Не представится ли вам каких-нибудь казусов, могущих случиться при покупке мертвых душ? Это была бы для меня славная вещь потому, как бы то ни было, но ваше воображение, верно, увидит такое, что не увидит мое. Сообщите об этом Пушкину, авось-либо и он найдет что-нибудь с своей стороны. Хотелось бы мне страшно вычерпать этот сюжет со всех сторон. У меня много есть таких вещей, которые бы мне никак прежде не представились; но, несмотря <на это>, вы все еще можете мне сказать много нового, ибо что голова, то ум. Никому не сказывайте, в чем состоит сюжет «Мертвых душ». Название можете объявить всем. Только три человека, вы, Пушкин да Плетнев, должны знать настоящее дело. Прилагаемое письмо прошу вас покорнейше вручить Плетневу немедленно, оно нужное.

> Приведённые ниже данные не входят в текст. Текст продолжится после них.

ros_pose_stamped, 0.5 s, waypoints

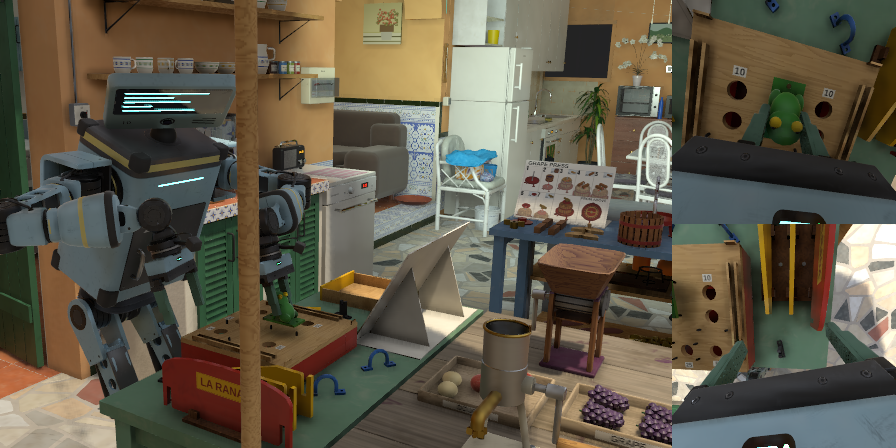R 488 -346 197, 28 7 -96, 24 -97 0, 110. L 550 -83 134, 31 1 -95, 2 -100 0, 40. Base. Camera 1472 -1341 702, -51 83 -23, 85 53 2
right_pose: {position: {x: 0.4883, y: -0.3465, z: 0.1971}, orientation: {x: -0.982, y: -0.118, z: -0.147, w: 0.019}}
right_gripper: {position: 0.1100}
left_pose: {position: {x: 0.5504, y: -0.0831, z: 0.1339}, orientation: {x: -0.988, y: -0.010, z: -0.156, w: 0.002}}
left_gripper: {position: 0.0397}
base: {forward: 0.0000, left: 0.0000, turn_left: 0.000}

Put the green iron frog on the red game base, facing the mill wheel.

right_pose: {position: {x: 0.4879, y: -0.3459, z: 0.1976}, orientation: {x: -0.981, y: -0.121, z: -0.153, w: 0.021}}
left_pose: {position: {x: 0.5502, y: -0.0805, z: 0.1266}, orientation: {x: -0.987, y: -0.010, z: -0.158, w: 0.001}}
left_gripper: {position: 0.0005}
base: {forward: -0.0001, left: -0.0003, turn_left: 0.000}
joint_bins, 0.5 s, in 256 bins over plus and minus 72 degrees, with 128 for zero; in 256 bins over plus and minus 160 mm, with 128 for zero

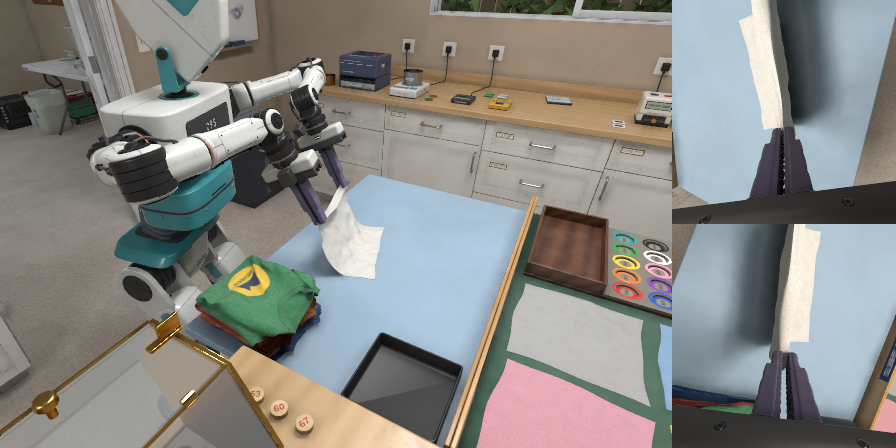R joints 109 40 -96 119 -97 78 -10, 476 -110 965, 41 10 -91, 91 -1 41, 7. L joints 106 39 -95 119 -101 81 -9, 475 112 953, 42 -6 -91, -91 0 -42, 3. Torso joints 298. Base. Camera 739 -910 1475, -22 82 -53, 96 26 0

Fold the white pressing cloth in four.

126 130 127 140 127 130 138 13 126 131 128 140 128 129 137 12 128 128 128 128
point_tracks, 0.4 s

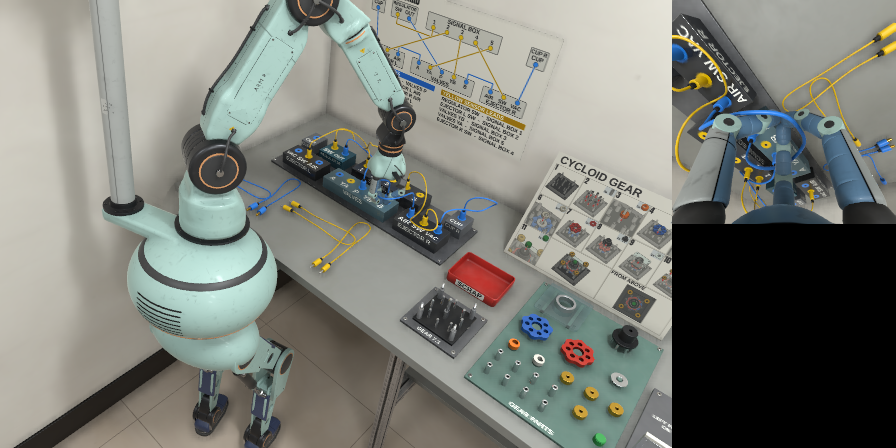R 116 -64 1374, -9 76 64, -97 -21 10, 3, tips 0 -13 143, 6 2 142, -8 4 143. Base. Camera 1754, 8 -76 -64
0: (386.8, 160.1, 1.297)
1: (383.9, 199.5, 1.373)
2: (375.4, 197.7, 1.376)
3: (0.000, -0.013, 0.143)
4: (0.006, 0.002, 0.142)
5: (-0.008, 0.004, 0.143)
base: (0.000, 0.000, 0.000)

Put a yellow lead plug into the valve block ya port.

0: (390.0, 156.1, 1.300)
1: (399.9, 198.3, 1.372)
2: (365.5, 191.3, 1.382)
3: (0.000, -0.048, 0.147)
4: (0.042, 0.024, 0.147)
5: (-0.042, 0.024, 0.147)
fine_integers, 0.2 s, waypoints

Будьте всегда здоровы и веселы, и да хранит вас бог от почечуев и от встреч с теми физиогномиями, на которые нужно плевать[309], – и да бегут они от вас, как ночь бежит от дня.
Прощайте до следующего письма.
Гоголь – Жуковскому В. А., 6(18) апреля 1837
6 (18) апреля 1837 г. Рим [310]
1837. Апреля 18/6. Рим.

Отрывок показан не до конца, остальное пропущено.